Vegetarians and vegans can source nutrients from a variety of sources.
The main source of fat in a vegetarian or vegan diet is likely to be from dairy products, so it is important for vegetarians not to consume too much saturated fat. They should try to choose unsaturated sources of fat, such as avocado.
Dairy products and eggs are a valuable source of protein.
Vegans may need to consider soya or quinoa because they are two plant sources of protein.
They should also try to ensure that plant foods are eaten in combination, in order to achieve protein complementation. This is when two low biological value (LBV) foods are eaten together to make a high biological value (HBV) meal, such as beans on toast. This ensures that all of the indispensable amino acids are provided in a single meal.
Plant sources of iron – green leafy vegetables, cereals, nuts and pulses – provide non-haem iron.
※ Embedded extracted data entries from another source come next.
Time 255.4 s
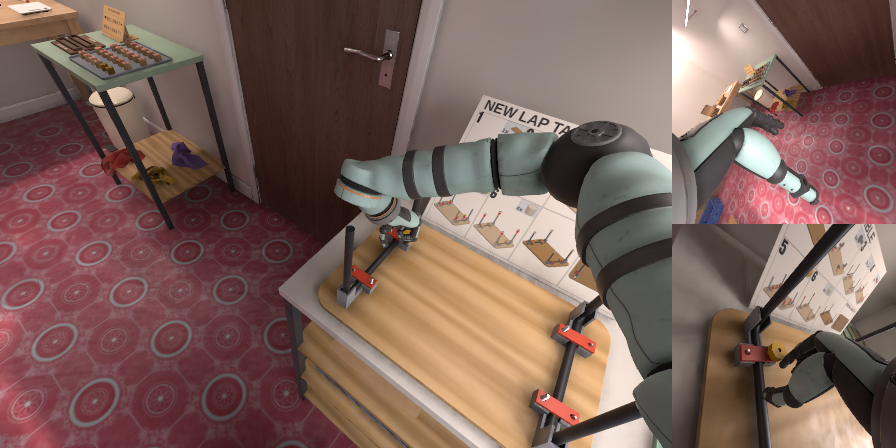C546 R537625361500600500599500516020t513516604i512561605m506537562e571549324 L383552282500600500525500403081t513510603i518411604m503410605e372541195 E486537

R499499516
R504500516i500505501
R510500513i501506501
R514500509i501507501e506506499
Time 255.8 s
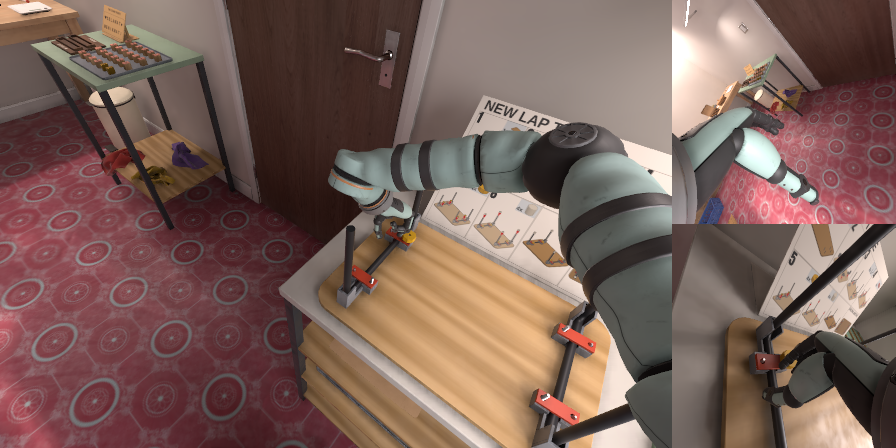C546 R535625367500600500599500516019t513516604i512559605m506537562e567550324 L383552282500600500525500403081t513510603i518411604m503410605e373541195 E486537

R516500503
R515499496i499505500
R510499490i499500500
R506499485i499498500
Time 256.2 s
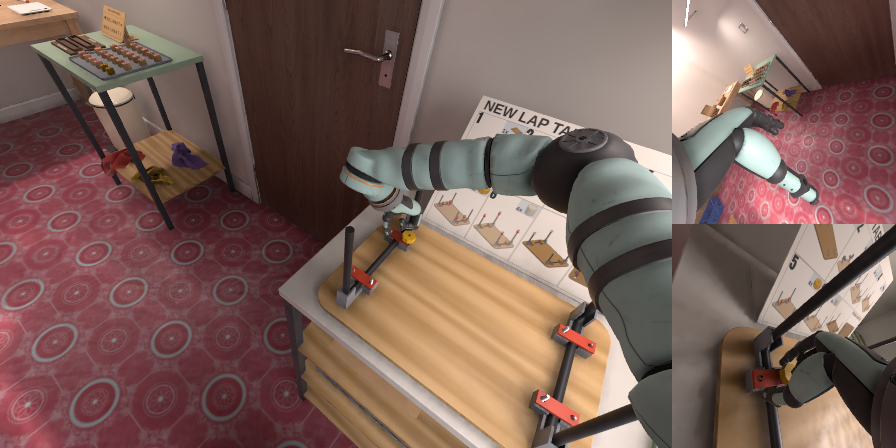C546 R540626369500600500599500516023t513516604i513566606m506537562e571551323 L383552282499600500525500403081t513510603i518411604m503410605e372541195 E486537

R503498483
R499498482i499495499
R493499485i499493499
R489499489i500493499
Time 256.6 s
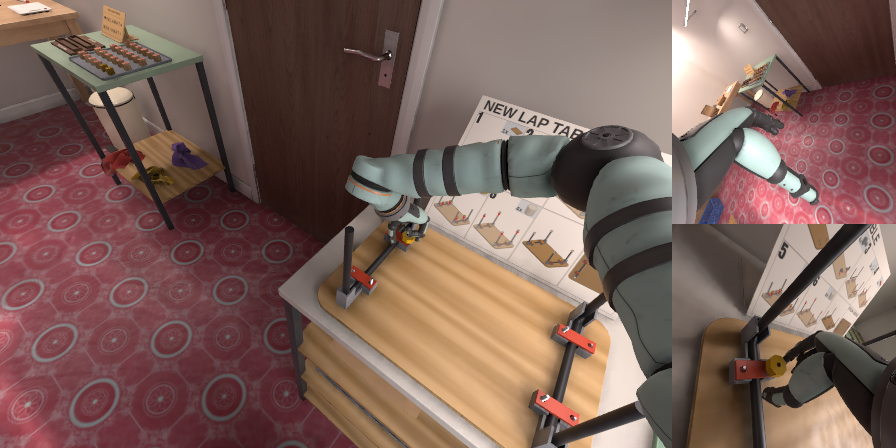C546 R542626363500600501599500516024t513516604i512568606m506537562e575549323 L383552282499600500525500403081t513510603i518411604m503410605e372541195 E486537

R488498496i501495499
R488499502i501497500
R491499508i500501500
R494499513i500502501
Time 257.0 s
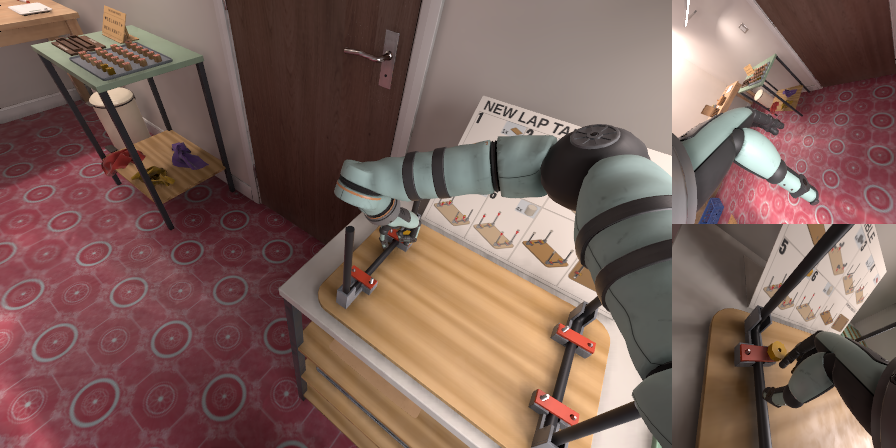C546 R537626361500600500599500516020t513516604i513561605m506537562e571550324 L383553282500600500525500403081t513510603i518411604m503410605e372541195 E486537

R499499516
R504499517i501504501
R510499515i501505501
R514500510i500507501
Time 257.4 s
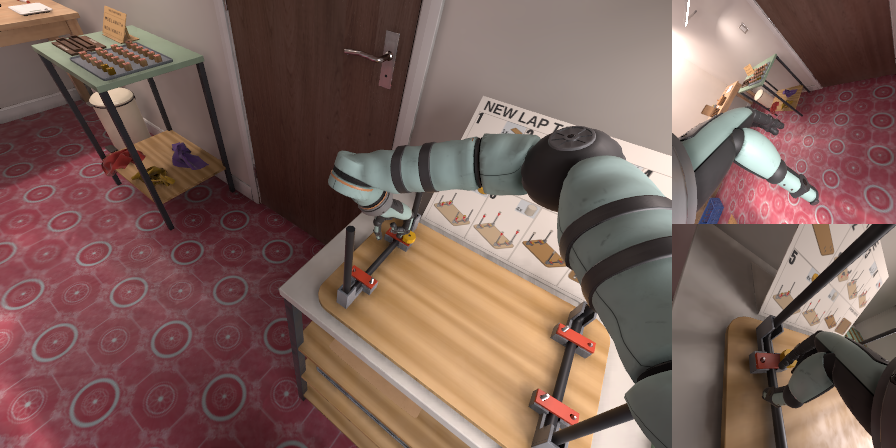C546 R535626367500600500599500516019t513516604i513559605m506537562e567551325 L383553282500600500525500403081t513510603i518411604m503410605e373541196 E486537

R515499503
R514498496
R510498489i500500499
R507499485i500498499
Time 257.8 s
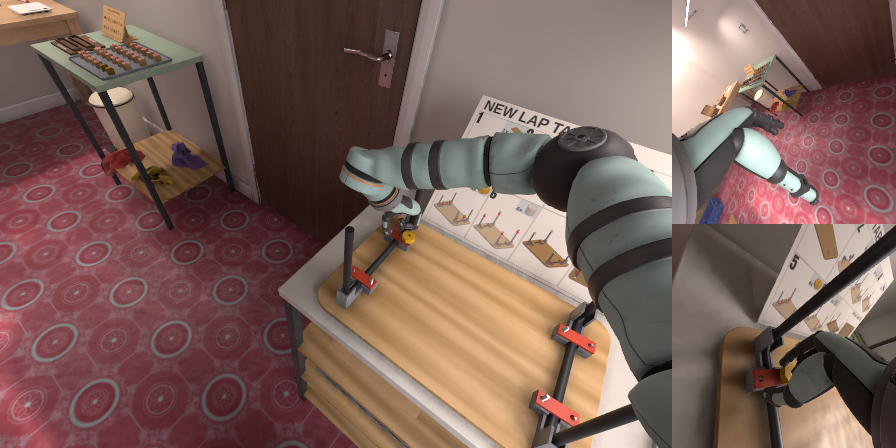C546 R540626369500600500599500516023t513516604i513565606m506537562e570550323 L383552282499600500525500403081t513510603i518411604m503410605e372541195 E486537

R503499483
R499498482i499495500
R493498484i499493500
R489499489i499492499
This is harder to absorb than haem iron, which is found in animal sources such as meat.
It is therefore important that vegetarians consume foods high in vitamin C to help with the absorption of iron. They should avoid tea as it contains tannins – these make it more difficult for our body to absorb iron.
Dairy products are a good source of calcium. Vegans should ensure their calcium needs are achieved by including fortified foods such as white bread and breakfast cereals.
Eggs and dairy products are good sources of vitamin D.
Vegans should try to include fortified cereals and fortified spreads such as margarine in their diet.
Exposure to sunlight is essential to help vitamin D synthesis in the skin.
This vitamin is mainly found in animal products. It can, however, be obtained from milk, dairy products and eggs.
Fortified foods such as cereal are often a good source of vitamin B12.
Vegetarians and vegans are often advised to take a supplement of vitamin B12.